Tests are not a “silver bullet” - they can’t replace proper coding, careful code
reviews, thorough monitoring, general carefulness and responsibility.
20. Testing principles
Some things are inherently difficult to test with today’s technologies:
Asynchronous code
Extremely exceptional conditions (OOM, deadlocks)
Event-driven, non-deterministic code flows
Integrations of complex systems
UI visual layout
21. Testing principles
Other things are not worth the trouble of writing automated tests for:
Prototypes, proofs-of-concept and other forms of playing-around-in-the-dark.
Ad-hoc executions.
Code that needs to be “fiddled” into place.
Problem #1: sometimes our prototypes become our products…
Problem #2: what might at first seem like a one-timer, might turn out to be a
repeated task.
Solution #1: think hard beforehand.
Solution #2: Be prepared to write tests “ex-post”.
22. Frameworks
Java - JUnit
Scala - ScalaTest
Python - unittest (PyUnit)
C - Check
Perl - TAP (Test::More)
Matlab - internal framework (as of r2013a)
24. Final Thoughts
In 99.99% of the situations, not writing tests is a very poor decision.
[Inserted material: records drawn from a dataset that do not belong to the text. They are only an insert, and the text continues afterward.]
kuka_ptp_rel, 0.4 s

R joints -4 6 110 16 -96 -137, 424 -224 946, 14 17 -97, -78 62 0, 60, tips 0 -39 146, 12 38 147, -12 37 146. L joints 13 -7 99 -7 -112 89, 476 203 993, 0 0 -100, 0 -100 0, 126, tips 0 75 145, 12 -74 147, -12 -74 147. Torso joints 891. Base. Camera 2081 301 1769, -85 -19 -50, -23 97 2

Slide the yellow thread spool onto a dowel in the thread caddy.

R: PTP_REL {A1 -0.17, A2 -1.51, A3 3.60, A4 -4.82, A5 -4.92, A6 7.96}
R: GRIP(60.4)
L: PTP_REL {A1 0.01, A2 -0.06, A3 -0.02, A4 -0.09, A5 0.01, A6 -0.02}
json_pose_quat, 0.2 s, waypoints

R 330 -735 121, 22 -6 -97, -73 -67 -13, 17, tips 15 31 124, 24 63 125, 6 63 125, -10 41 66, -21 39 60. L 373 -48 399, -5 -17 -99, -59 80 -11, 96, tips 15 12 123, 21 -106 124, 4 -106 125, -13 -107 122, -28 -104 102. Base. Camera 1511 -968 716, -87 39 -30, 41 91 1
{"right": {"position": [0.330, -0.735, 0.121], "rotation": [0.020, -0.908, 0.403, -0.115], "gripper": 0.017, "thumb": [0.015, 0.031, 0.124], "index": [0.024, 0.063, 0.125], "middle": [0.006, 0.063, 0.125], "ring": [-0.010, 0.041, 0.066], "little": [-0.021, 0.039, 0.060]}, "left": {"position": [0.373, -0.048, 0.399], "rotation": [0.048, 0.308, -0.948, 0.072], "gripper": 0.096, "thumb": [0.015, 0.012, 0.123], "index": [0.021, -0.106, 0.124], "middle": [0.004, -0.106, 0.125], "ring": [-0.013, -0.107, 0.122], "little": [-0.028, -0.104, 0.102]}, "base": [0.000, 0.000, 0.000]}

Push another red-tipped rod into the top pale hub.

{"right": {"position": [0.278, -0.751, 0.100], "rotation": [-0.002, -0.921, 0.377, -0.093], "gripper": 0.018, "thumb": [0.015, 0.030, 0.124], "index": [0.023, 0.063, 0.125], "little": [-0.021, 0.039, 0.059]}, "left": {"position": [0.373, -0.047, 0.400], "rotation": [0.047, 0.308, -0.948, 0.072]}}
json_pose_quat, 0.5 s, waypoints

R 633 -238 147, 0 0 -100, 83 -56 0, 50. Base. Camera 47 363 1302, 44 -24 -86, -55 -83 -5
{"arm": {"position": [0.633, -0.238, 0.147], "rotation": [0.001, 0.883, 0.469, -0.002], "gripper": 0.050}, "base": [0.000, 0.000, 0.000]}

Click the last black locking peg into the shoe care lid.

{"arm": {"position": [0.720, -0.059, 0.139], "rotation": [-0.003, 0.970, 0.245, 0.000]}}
It’s usually made by engineers who either don’t know better or somehow think
battle-proven methodologies don’t apply to them.
“Tight deadlines” are probably the worst excuse ever given to not writing tests:
testing makes development faster, not slower.
Introducing tests to “legacy code” is much harder than writing code with tests in
the first place - code without tests is a significant “technical debt”.
Mastering automated testing takes time - it might seem rather difficult at first.
The right time to start is now!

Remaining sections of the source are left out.